BOSTON - June 23, 2006 - Chad Cowan, PhD, a member of the Center for Regenerative Medicine at Massachusetts General Hospital (MGH) and the Harvard Stem Cell Institute, has been named an assistant investigator by the Stowers Medical Institute (SMI) of Cambridge, Mass.

Cowan is the second principal investigator appointed by SMI, a medical research organization founded and funded by Kansas City philanthropists Jim and Virginia Stowers. SMI's support of Cowan's work is similar to the support provided to several MGH researchers by the Howard Hughes Medical Institute. Cowan will remain at MGH but will become an employee of SMI, which will provide more than $4.75 million in funding for Cowan's lab over the next four years.

Cowan has earned widespread recognition for his groundbreaking work using early, or embryonic, stem cells to understand the contributions of environmental and genetic factors to the development of disease.

"I am excited to begin working with the Stowers Medical Institute," said Cowan. "Jim and Virginia Stowers are true champions of biomedical research, and I am honored to receive their support. By combining the resources of SMI, MGH, and the Harvard Stem Cell Institute, my research team can move forward rapidly with some very exciting science."

Jim Stowers explained the decision to fund Cowan's research by saying, "Dr. Cowan is a tremendously talented young scientist. His work in early stem cell research has the potential to shed light on a variety of diseases that have eluded effective treatments or cures. Virginia and I are pleased to support his important research at Massachusetts General Hospital."

"This gift will foster a premier young scientist in a field brimming with potential," says David Scadden, MD, director of the MGH Center for Regenerative Medicine and co-director of the Harvard Stem Cell Institute. "It is through the generosity and vision of the Stowers, MGH and the Innovation Fund that we can accelerate discovery and shape this potential into a reality for patients. Chad is an exceptional addition to a team of talented, dedicated scientists in the Center for Regenerative Medicine and the Harvard Stem Cell Institute, and I am deeply grateful to Jim and Virginia Stowers for enabling him to join us."
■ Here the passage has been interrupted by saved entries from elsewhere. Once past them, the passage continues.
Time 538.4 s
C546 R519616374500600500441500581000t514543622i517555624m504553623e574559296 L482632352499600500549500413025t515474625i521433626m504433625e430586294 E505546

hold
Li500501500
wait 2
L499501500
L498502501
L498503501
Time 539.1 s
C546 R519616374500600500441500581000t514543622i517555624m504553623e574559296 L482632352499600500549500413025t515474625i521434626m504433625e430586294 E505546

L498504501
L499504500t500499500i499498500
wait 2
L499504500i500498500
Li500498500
Stowers founded the multi-billion-dollar American Century Companies in 1958. Inspired by personal experiences with cancer, he and Mrs. Stowers founded the Stowers Institute for Medical Research (SIMR) in Kansas City in 1994. Repeated efforts to ban early stem cell research in the state of Missouri motivated the Stowers to create and endow with their personal funds a new entity, the Stowers Medical Institute (SMI), in 2005 to fund early stem cell research outside of the state. The Stowers' funding of SMI is in addition to the $2 billion combined endowments they have created for SIMR.

Massachusetts General Hospital, established in 1811, is the original and largest teaching hospital of Harvard Medical School. The MGH conducts the largest hospital-based research program in the United States, with an annual research budget of nearly $500 million and major research centers in AIDS, cardiovascular research, cancer, computational and integrative biology, cutaneous biology, human genetics, medical imaging, neurodegenerative disorders, regenerative medicine, transplantation biology and photomedicine. MGH and Brigham and Women's Hospital are founding members of Partners HealthCare HealthCare System, a Boston-based integrated health care delivery system.